Monday, September 24, 2007

Mississippi Churning, Part VII

Let's return to our analysis of the Paul Minor case in Mississippi.

We have noted that the Minor case has important connections to the Don Siegelman prosecution in Alabama, the broader Bush Department of Justice (DOJ) scandal, and my own Legal Schnauzer case.

Thanks to Scott Horton, of Harper's, we now know that there might have been particularly sinister motives behind the Minor prosecution. Horton reported on Saturday that his sources are telling him that the Bush administration devised a scheme in late 2001 or early 2002 to target wealthy trial lawyers who are sources of campaign funding for Democratic candidates. Horton's sources say at least five raids have been conducted on law offices around the country, seeking financial data and other information that could be used in criminal prosecutions. The idea? To dry up sources of Democratic funding.

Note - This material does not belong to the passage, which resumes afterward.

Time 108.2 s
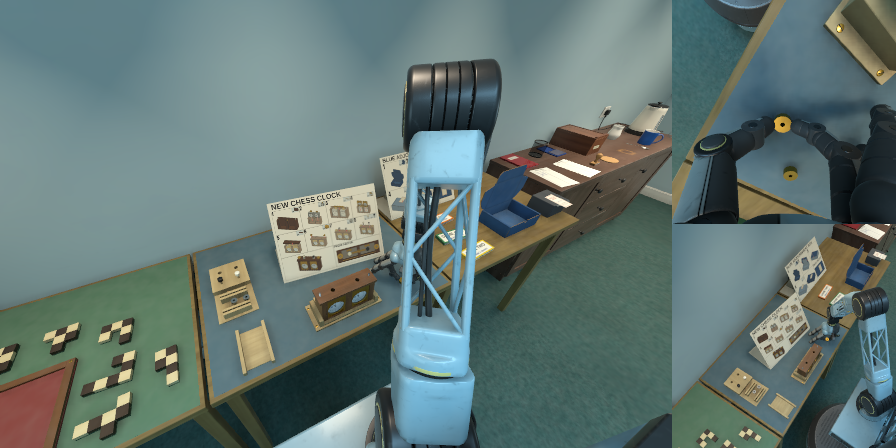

Minor certainly fits the profile of a wealthy trial lawyer who was generous with his funding of Democratic candidates. And if the scheme Horton describes is proven, it might turn out that Minor was one of its first targets.

In posts last week, we described the applicable law in the Minor case and noted strong evidence to suggest the case was wrongly decided and might have been a "political hit" similar to the Siegelman prosecution in Alabama. We particularly noted strange rulings and jury instructions by Judge Henry Wingate (a Republican appointee) that do not appear to square with case law.

Now we look at the two lawsuits that were at the heart of the government's case against Minor and Judges Wes Teel and John Whitfield. The government's case claimed that Minor provided a series of loans to the judges in exchange for favorable rulings on cases he had before them. The primary charges against the defendants were federal funds bribery (18 U.S. Code 666) and honest-services mail fraud (18 U.S. Code 1346), and they were found guilty on all counts.

We noted earlier that the key to a bribery and honest-services mail fraud conviction is a finding that acts were taken with knowledge that they were unlawful, depriving citizens of the judges' honest services. The central question is this: Did the judges actually make unlawful rulings, rulings that were not supported by the facts and the law?

The first lawsuit in the government's case was The Peoples Bank v. USF & G. Minor, representing The Peoples Bank of Biloxi, MS, filed the lawsuit on August 25, 1998. I don't have a lot information about the specific issues involved in the case. But something tells me it involved banking and insurance. (You've got to get up early to sneak one past the Legal Schnauzer.)

For our purposes, we don't need to know a lot about the issues in the case. We do know that on October 16, 2000, Judge Wes Teel ruled in favor of Minor's client, The Peoples Bank, on a discovery issue. USF & G had claimed that certain information was privileged and should not be produced in discovery.

In December 2001, Teel ruled in favor of The Peoples Bank on the issue of liability. About three days after the ruling, the parties held a settlement conference, and USF & G agreed to pay $1.5 million to settle the case. The government alleged that Minor received approximately $500,000 in attorney's fees.

As I've noted previously, I was not present at the trial. But even the government's indictment does not provide any information showing that Teel's rulings were contrary to law. It does not state the nature of the privilege claim that USF & G made, but even a pseudo-lawyer such as myself knows that judges have great leeway in ruling on discovery matters. Information that might not be admissible at trial still is discoverable. Privileged information is not discoverable, but I see no information indicating that Teel's ruling was incorrect.

And there is no indication that Teel's ruling on liability was contrary to law. As I've noted earlier, it would not be unlawful for Teel to rule in Minor's favor if the law and the facts indicated he should rule in Minor's favor. And the loans Minor provided to Teel were allowed under Mississippi law. (Although you could count me among those who think such loans, gifts, etc. should not be allowed.)

Several apparent facts make this seem like a weak case for the government to base its corruption charges. If attorneys for USF & G felt Judge Teel was prejudiced against them and was ruling contrary to law, they had several steps they could have taken:

* They could have filed an interlocutory appeal under Rule 5 of the Mississippi Rules of Appellate Procedure.

* They could have filed a writ of mandamus under Rule 21 of the Mississippi Rules of Appellate Procedure.

* They could have filed a motion seeking Judge Teel's recusal and appointment of a new judge.

If none of that worked, they could have contacted journalists in the business press and alerted them to wrongdoing in Mississippi courts. I suspect business journalists pay attention when representatives of USF & G call.

I see no indication that the attorneys for USF & G took any of these steps, which makes me think they did not see Judge Teel's rulings as being ungrounded in law.

Perhaps the most important point regarding The Peoples Bank case is this: Teel made no final ruling in the case. USF & G chose to settle, but there was nothing to keep the company from moving forward and taking the case to trial.

The government's decision to charge Teel and Minor with corruption offenses on a case where Teel did not even make a final ruling seems highly questionable.